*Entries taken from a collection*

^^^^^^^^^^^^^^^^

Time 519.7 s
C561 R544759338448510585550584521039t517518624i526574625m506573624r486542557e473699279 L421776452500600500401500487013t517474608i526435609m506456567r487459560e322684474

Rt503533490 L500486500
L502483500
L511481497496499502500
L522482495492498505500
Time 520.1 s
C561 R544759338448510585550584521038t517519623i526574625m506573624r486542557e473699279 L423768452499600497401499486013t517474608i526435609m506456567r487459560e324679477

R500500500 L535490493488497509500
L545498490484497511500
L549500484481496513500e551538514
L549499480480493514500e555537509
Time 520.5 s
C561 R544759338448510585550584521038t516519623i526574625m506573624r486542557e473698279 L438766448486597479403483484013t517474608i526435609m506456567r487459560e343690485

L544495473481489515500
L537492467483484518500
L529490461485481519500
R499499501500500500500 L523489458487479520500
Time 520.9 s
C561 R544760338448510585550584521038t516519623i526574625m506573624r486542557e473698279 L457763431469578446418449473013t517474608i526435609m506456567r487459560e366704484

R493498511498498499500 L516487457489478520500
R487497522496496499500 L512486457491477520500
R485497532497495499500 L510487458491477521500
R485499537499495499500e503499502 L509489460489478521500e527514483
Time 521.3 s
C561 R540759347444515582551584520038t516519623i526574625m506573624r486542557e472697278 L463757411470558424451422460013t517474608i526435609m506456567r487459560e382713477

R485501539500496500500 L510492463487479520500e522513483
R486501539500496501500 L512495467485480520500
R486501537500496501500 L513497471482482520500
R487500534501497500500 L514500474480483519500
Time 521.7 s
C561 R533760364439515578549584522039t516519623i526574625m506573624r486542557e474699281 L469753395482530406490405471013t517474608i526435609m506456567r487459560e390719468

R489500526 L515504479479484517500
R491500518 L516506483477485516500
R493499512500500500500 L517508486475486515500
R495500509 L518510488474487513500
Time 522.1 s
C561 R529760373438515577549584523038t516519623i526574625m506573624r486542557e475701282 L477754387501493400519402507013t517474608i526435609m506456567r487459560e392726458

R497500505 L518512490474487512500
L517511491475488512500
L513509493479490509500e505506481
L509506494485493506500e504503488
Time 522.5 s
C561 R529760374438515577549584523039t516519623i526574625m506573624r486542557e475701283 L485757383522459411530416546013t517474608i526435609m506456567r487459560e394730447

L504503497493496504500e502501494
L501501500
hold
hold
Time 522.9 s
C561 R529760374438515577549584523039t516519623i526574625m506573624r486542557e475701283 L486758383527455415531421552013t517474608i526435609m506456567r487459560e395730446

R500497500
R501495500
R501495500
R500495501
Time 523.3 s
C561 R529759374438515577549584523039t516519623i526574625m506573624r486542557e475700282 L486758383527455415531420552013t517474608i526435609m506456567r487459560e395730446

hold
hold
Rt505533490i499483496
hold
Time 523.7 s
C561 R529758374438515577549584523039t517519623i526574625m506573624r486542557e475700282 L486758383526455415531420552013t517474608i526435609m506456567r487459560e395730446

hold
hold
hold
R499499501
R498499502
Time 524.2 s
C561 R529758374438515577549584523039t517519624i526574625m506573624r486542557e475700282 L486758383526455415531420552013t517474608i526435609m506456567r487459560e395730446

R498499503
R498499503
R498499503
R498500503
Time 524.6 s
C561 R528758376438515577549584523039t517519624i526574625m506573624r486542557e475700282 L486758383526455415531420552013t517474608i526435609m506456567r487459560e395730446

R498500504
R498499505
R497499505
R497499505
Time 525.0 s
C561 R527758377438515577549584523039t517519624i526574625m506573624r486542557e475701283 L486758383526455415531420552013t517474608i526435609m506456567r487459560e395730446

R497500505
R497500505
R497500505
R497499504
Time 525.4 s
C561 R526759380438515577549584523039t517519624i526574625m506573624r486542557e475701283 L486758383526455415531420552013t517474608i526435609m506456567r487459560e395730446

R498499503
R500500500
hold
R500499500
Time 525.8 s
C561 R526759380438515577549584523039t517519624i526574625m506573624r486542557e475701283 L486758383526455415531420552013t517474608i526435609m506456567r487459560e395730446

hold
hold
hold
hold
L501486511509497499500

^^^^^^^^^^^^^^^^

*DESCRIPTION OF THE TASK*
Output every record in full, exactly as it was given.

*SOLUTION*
Time 519.7 s
C561 R544759338448510585550584521039t517518624i526574625m506573624r486542557e473699279 L421776452500600500401500487013t517474608i526435609m506456567r487459560e322684474

Rt503533490 L500486500
L502483500
L511481497496499502500
L522482495492498505500
Time 520.1 s
C561 R544759338448510585550584521038t517519623i526574625m506573624r486542557e473699279 L423768452499600497401499486013t517474608i526435609m506456567r487459560e324679477

R500500500 L535490493488497509500
L545498490484497511500
L549500484481496513500e551538514
L549499480480493514500e555537509
Time 520.5 s
C561 R544759338448510585550584521038t516519623i526574625m506573624r486542557e473698279 L438766448486597479403483484013t517474608i526435609m506456567r487459560e343690485

L544495473481489515500
L537492467483484518500
L529490461485481519500
R499499501500500500500 L523489458487479520500
Time 520.9 s
C561 R544760338448510585550584521038t516519623i526574625m506573624r486542557e473698279 L457763431469578446418449473013t517474608i526435609m506456567r487459560e366704484

R493498511498498499500 L516487457489478520500
R487497522496496499500 L512486457491477520500
R485497532497495499500 L510487458491477521500
R485499537499495499500e503499502 L509489460489478521500e527514483
Time 521.3 s
C561 R540759347444515582551584520038t516519623i526574625m506573624r486542557e472697278 L463757411470558424451422460013t517474608i526435609m506456567r487459560e382713477

R485501539500496500500 L510492463487479520500e522513483
R486501539500496501500 L512495467485480520500
R486501537500496501500 L513497471482482520500
R487500534501497500500 L514500474480483519500
Time 521.7 s
C561 R533760364439515578549584522039t516519623i526574625m506573624r486542557e474699281 L469753395482530406490405471013t517474608i526435609m506456567r487459560e390719468

R489500526 L515504479479484517500
R491500518 L516506483477485516500
R493499512500500500500 L517508486475486515500
R495500509 L518510488474487513500
Time 522.1 s
C561 R529760373438515577549584523038t516519623i526574625m506573624r486542557e475701282 L477754387501493400519402507013t517474608i526435609m506456567r487459560e392726458

R497500505 L518512490474487512500
L517511491475488512500
L513509493479490509500e505506481
L509506494485493506500e504503488
Time 522.5 s
C561 R529760374438515577549584523039t516519623i526574625m506573624r486542557e475701283 L485757383522459411530416546013t517474608i526435609m506456567r487459560e394730447

L504503497493496504500e502501494
L501501500
hold
hold
Time 522.9 s
C561 R529760374438515577549584523039t516519623i526574625m506573624r486542557e475701283 L486758383527455415531421552013t517474608i526435609m506456567r487459560e395730446

R500497500
R501495500
R501495500
R500495501
Time 523.3 s
C561 R529759374438515577549584523039t516519623i526574625m506573624r486542557e475700282 L486758383527455415531420552013t517474608i526435609m506456567r487459560e395730446

hold
hold
Rt505533490i499483496
hold
Time 523.7 s
C561 R529758374438515577549584523039t517519623i526574625m506573624r486542557e475700282 L486758383526455415531420552013t517474608i526435609m506456567r487459560e395730446

hold
hold
hold
R499499501
R498499502
Time 524.2 s
C561 R529758374438515577549584523039t517519624i526574625m506573624r486542557e475700282 L486758383526455415531420552013t517474608i526435609m506456567r487459560e395730446

R498499503
R498499503
R498499503
R498500503
Time 524.6 s
C561 R528758376438515577549584523039t517519624i526574625m506573624r486542557e475700282 L486758383526455415531420552013t517474608i526435609m506456567r487459560e395730446

R498500504
R498499505
R497499505
R497499505
Time 525.0 s
C561 R527758377438515577549584523039t517519624i526574625m506573624r486542557e475701283 L486758383526455415531420552013t517474608i526435609m506456567r487459560e395730446

R497500505
R497500505
R497500505
R497499504
Time 525.4 s
C561 R526759380438515577549584523039t517519624i526574625m506573624r486542557e475701283 L486758383526455415531420552013t517474608i526435609m506456567r487459560e395730446

R498499503
R500500500
hold
R500499500
Time 525.8 s
C561 R526759380438515577549584523039t517519624i526574625m506573624r486542557e475701283 L486758383526455415531420552013t517474608i526435609m506456567r487459560e395730446

hold
hold
hold
hold
L501486511509497499500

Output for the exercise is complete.